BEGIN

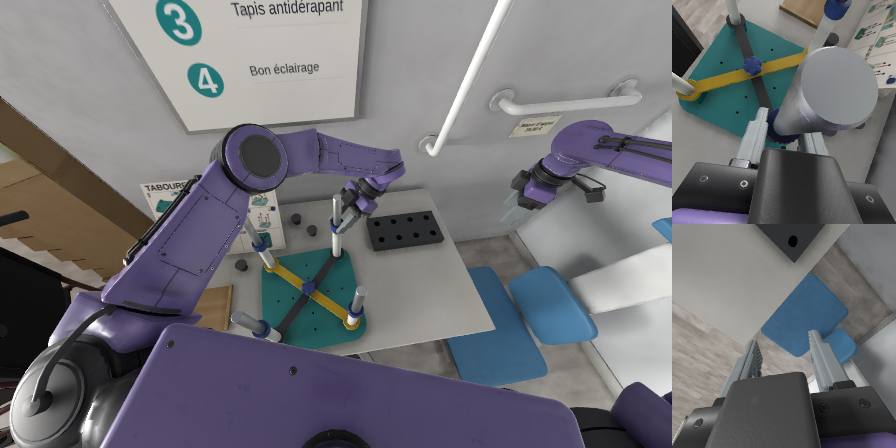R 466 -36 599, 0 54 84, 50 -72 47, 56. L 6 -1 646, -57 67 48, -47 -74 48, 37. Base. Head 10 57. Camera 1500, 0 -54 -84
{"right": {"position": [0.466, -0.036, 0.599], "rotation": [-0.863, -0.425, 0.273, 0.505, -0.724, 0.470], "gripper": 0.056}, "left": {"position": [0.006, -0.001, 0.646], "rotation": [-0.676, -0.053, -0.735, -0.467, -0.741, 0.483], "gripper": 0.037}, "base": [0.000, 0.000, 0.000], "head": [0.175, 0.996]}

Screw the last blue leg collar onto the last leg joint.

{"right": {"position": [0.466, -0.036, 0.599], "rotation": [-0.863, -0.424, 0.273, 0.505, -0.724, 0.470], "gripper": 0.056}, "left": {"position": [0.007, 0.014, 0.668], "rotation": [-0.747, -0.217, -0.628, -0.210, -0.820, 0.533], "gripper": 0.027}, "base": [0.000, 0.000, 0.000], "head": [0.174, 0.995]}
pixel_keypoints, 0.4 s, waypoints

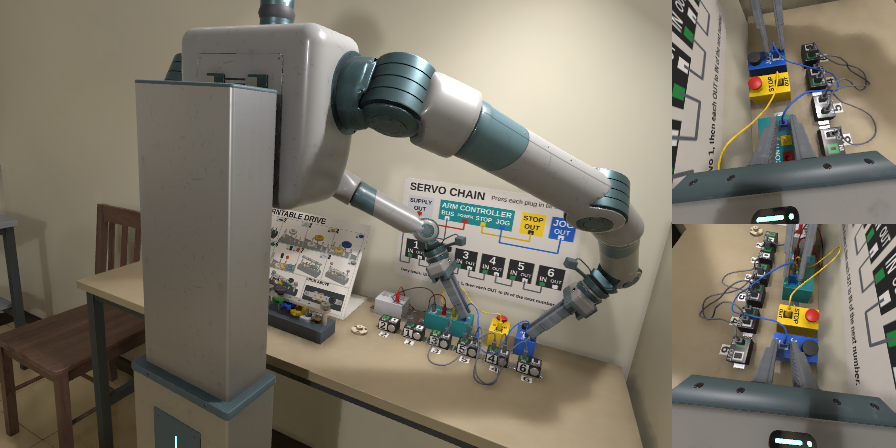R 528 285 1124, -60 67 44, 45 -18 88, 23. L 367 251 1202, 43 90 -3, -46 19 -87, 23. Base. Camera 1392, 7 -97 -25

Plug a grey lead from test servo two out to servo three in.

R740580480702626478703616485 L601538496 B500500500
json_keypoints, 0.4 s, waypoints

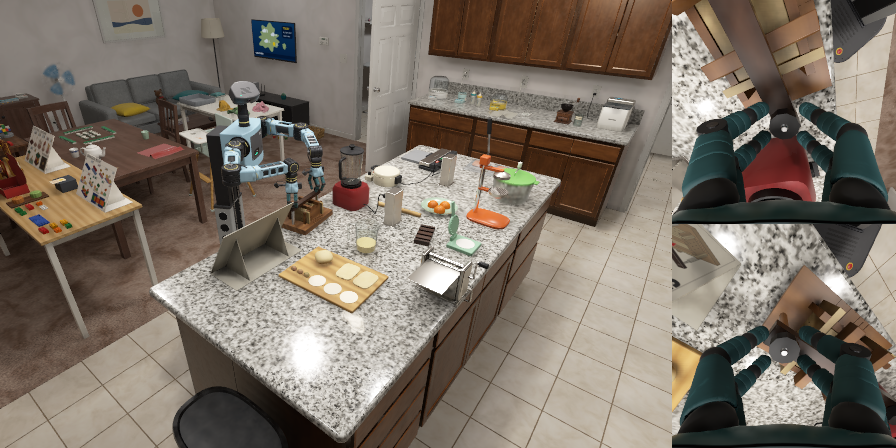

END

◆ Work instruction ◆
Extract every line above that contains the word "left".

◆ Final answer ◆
{"right": {"position": [0.466, -0.036, 0.599], "rotation": [-0.863, -0.425, 0.273, 0.505, -0.724, 0.470], "gripper": 0.056}, "left": {"position": [0.006, -0.001, 0.646], "rotation": [-0.676, -0.053, -0.735, -0.467, -0.741, 0.483], "gripper": 0.037}, "base": [0.000, 0.000, 0.000], "head": [0.175, 0.996]}
{"right": {"position": [0.466, -0.036, 0.599], "rotation": [-0.863, -0.424, 0.273, 0.505, -0.724, 0.470], "gripper": 0.056}, "left": {"position": [0.007, 0.014, 0.668], "rotation": [-0.747, -0.217, -0.628, -0.210, -0.820, 0.533], "gripper": 0.027}, "base": [0.000, 0.000, 0.000], "head": [0.174, 0.995]}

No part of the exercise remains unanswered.